Founder Equity Splits


Splitting the Pie: Founder Equity Checklist

Don’t let equity disputes kill your startup. Get it right from day one.

1. Avoid the “Equal Split” Trap (Initially):

  • Are all founders truly contributing equally, now and in the future?
  • Are their commitments (full-time vs. part-time, capital) identical?
  • Why: Equal splits often lead to resentment later.

2. Key Factors for a Fair Split (The “Contribution-Based” Approach):

  • Idea/IP: Who brought the core idea or existing tech?
  • Time & Commitment: Who is full-time vs. part-time? Who sacrifices more?
  • Cash Invested: Personal funds put into the business.
  • Skills/Expertise: Unique abilities crucial for launch (e.g., coding, sales, design).
  • Future Responsibilities: Who will carry the heaviest load post-launch?
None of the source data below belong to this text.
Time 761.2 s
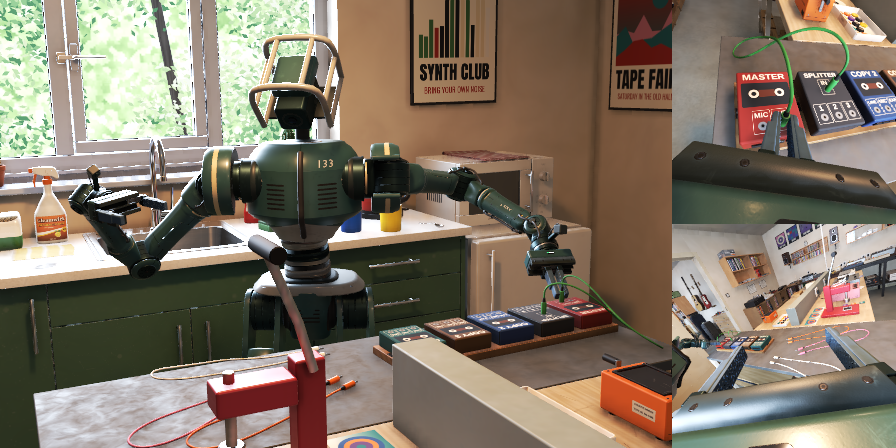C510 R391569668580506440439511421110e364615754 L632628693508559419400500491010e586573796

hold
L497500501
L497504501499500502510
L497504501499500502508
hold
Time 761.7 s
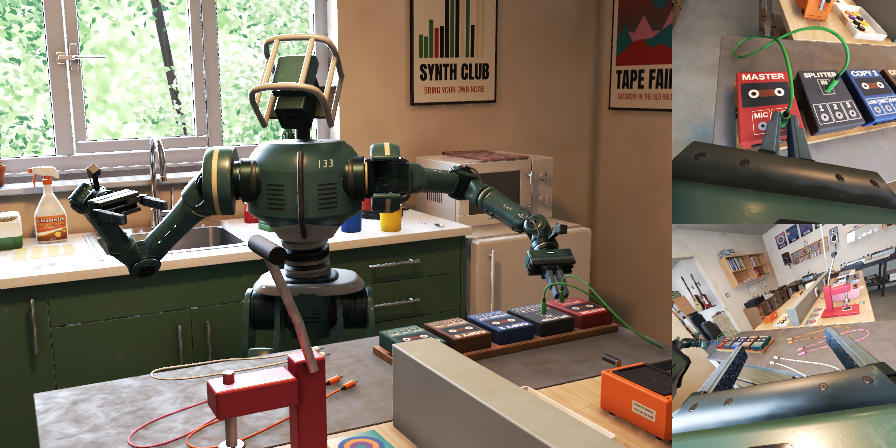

3. The Magic Word: VESTING

  • What it is: Equity is earned over time (typically 3-4 years).
  • The Cliff: Usually a 1-year “cliff” where you get nothing if you leave before 12 months.
  • Why: Protects the company if a founder leaves early. Investors demand it!

4. Document Everything:

  • Founders’ Agreement: Get your equity split, vesting, roles, and responsibilities in a legally binding document. No handshakes!

Golden Rule: Have the uncomfortable conversations early. A fair, transparent, and vested split protects everyone and motivates for long-term success.